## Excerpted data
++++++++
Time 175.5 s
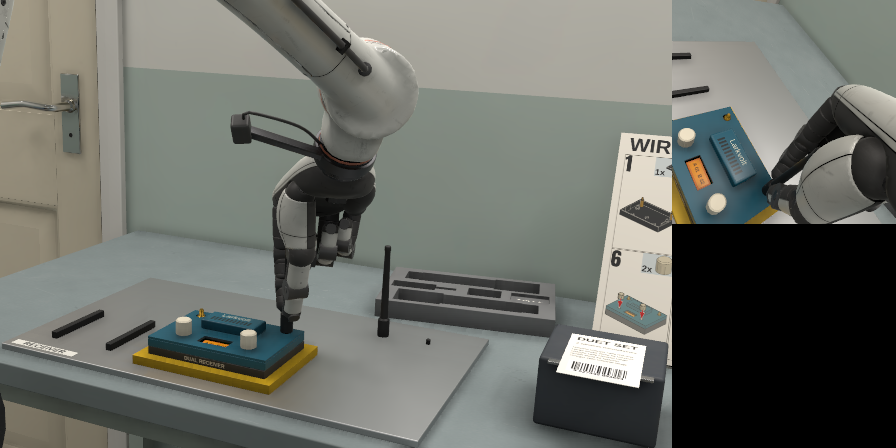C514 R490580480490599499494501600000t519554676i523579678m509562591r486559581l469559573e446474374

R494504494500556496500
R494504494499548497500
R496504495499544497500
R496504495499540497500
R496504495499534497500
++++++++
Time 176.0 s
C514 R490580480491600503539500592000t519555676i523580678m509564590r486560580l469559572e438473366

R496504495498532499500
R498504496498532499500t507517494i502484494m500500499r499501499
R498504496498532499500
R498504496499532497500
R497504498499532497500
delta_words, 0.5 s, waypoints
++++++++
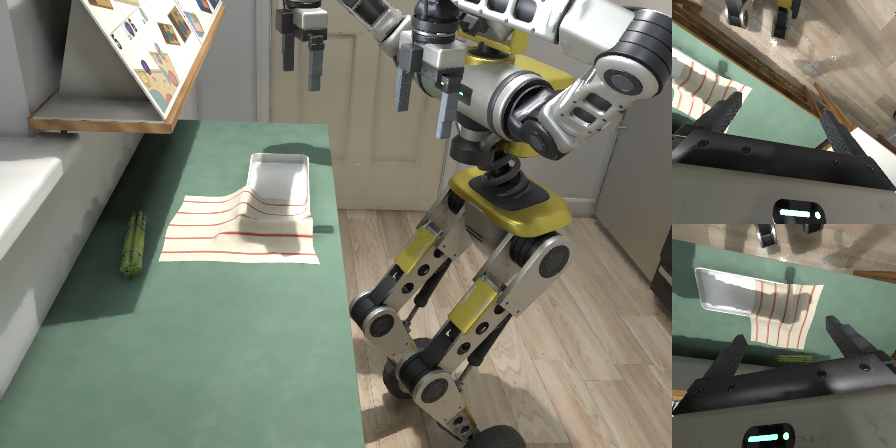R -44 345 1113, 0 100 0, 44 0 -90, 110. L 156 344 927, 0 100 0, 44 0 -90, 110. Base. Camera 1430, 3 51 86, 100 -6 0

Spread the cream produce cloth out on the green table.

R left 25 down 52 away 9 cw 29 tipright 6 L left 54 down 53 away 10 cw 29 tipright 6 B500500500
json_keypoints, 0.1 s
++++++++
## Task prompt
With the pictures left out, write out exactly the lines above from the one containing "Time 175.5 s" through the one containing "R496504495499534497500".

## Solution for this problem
Time 175.5 s
C514 R490580480490599499494501600000t519554676i523579678m509562591r486559581l469559573e446474374

R494504494500556496500
R494504494499548497500
R496504495499544497500
R496504495499540497500
R496504495499534497500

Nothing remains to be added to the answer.